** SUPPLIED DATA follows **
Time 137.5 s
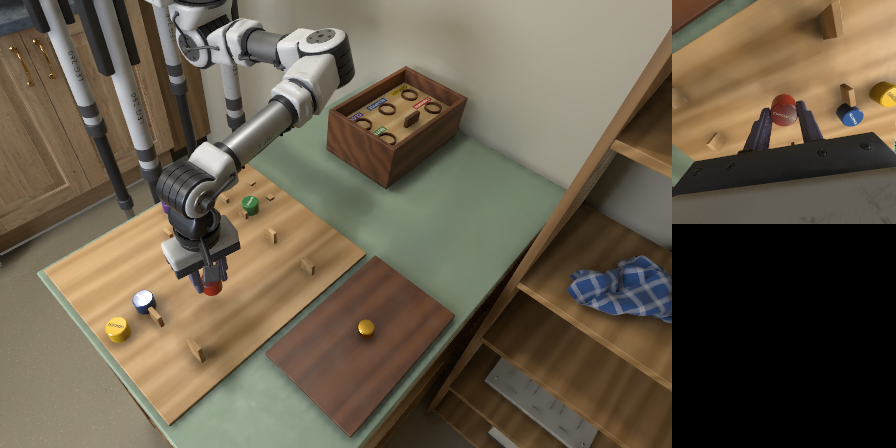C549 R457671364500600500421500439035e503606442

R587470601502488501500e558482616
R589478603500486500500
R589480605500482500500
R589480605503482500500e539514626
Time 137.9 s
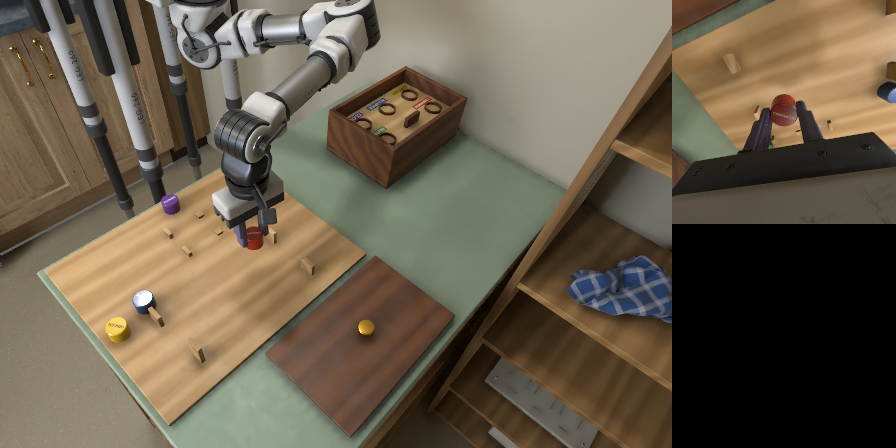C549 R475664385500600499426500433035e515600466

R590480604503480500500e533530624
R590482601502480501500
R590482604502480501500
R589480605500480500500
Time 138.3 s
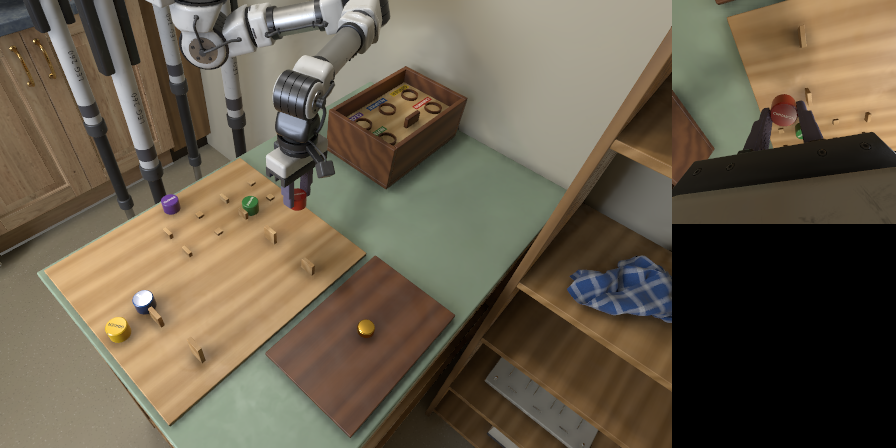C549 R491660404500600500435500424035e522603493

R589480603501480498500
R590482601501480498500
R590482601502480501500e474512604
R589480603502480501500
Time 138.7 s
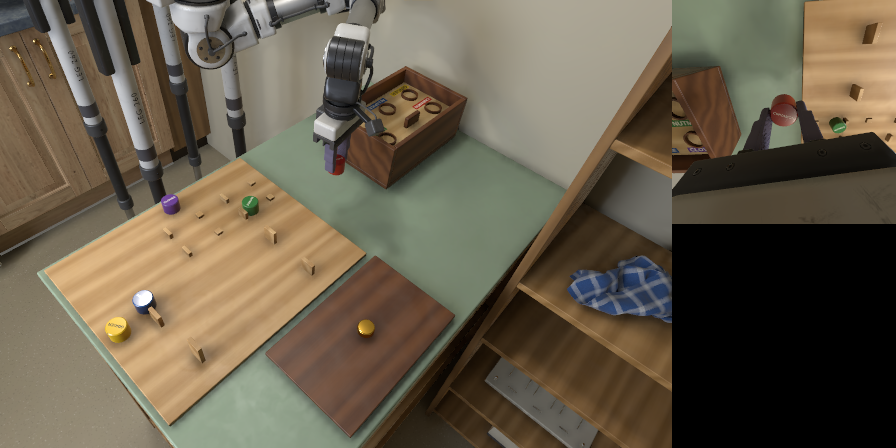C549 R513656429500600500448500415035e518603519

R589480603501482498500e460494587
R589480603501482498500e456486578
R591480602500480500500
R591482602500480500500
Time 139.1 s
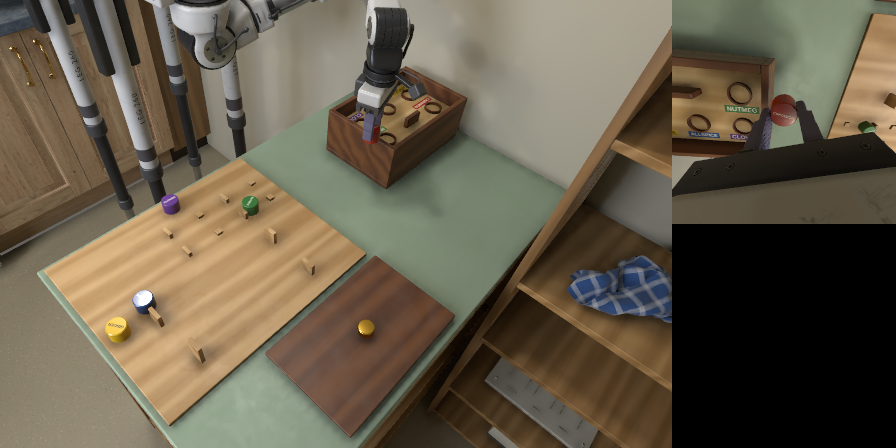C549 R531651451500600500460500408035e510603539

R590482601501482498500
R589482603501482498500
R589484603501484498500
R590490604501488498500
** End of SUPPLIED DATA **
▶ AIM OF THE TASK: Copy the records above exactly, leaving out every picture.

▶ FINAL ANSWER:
Time 137.5 s
C549 R457671364500600500421500439035e503606442

R587470601502488501500e558482616
R589478603500486500500
R589480605500482500500
R589480605503482500500e539514626
Time 137.9 s
C549 R475664385500600499426500433035e515600466

R590480604503480500500e533530624
R590482601502480501500
R590482604502480501500
R589480605500480500500
Time 138.3 s
C549 R491660404500600500435500424035e522603493

R589480603501480498500
R590482601501480498500
R590482601502480501500e474512604
R589480603502480501500
Time 138.7 s
C549 R513656429500600500448500415035e518603519

R589480603501482498500e460494587
R589480603501482498500e456486578
R591480602500480500500
R591482602500480500500
Time 139.1 s
C549 R531651451500600500460500408035e510603539

R590482601501482498500
R589482603501482498500
R589484603501484498500
R590490604501488498500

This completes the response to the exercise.